Run Warren Run, a grassroots campaign effort to encourage first-term Massachusetts Sen. Elizabeth Warren to run for president in 2016, has decided to shut down. Warren has repeatedly said that she will not run next year, although the campaign still declared victory.

Ilya Sheyman of MoveOn.org and Charles Chamberlain of Democracy for America wrote an essay for Politico, which was published this morning, announcing their decision to suspend the campaign. However, they wrote that they were still a success, since they helped get Warren’s message out there. All three current Democratic candidates - Hillary Clinton, Sen. Bernie Sanders and former Baltimore mayor Martin O’Malley - noted the jarring inequality between the rich and poor in America.

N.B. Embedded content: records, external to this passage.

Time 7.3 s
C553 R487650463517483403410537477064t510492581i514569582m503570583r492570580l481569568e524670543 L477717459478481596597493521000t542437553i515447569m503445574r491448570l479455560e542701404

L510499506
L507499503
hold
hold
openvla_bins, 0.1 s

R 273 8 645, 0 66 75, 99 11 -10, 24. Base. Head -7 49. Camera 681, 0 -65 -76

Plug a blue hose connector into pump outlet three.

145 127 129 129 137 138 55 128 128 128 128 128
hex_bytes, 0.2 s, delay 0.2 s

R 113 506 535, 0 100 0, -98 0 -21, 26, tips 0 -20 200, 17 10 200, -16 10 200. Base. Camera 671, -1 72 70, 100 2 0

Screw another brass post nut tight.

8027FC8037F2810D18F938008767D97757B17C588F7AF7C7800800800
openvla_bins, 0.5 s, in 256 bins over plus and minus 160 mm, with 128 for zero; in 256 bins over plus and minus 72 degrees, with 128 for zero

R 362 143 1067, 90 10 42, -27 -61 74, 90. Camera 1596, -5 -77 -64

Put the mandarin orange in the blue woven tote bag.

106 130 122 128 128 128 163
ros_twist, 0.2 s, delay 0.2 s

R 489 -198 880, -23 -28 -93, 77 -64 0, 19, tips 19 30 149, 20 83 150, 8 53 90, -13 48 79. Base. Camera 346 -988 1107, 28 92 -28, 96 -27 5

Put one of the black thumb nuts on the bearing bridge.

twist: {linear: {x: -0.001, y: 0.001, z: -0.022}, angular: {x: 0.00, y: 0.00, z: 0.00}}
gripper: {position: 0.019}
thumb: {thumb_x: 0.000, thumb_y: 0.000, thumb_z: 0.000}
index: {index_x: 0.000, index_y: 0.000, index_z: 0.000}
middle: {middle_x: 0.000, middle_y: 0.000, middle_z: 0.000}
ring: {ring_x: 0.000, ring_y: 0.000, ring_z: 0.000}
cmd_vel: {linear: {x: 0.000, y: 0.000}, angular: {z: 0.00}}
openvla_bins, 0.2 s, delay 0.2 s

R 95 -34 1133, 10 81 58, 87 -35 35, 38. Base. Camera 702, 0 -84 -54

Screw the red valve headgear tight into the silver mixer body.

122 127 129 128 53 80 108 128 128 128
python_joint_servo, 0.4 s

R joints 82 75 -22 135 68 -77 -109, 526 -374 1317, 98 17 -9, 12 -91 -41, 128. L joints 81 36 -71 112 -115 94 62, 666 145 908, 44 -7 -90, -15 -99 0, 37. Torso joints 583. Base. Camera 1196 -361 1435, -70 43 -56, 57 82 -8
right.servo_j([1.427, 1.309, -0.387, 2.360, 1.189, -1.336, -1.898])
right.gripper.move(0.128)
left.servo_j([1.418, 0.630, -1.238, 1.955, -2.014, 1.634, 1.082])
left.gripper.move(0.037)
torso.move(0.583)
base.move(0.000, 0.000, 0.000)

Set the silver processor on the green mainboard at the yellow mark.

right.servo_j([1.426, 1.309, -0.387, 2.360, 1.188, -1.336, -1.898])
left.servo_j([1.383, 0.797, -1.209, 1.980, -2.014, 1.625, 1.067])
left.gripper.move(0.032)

“To be sure, Warren—and grassroots economic populism more broadly—was already a rising force well before our efforts began,” Sheyman and Chamberlain wrote. “But look closely at the way the Run Warren Run effort unfolded, and you’ll see why, for us and for the 365,000 people who signed up, this campaign has already succeeded. Although Run Warren Run may not have sparked a candidacy, it ignited a movement.”

The campaign will submit their petition to Warren in Washington on June 8, and after that, they will formally suspend Run Warren Run. As Time notes, the two groups spent $1.25 million to launch the campaign last winter. They also got 4,275 followers on Twitter.

“Even without her in the race, Elizabeth Warren and the Run Warren Run campaign she inspired have already transformed the 2016 presidential election by focusing every single Democratic candidate on combatting our country’s income inequality crisis,” Chamberlain said in another statement.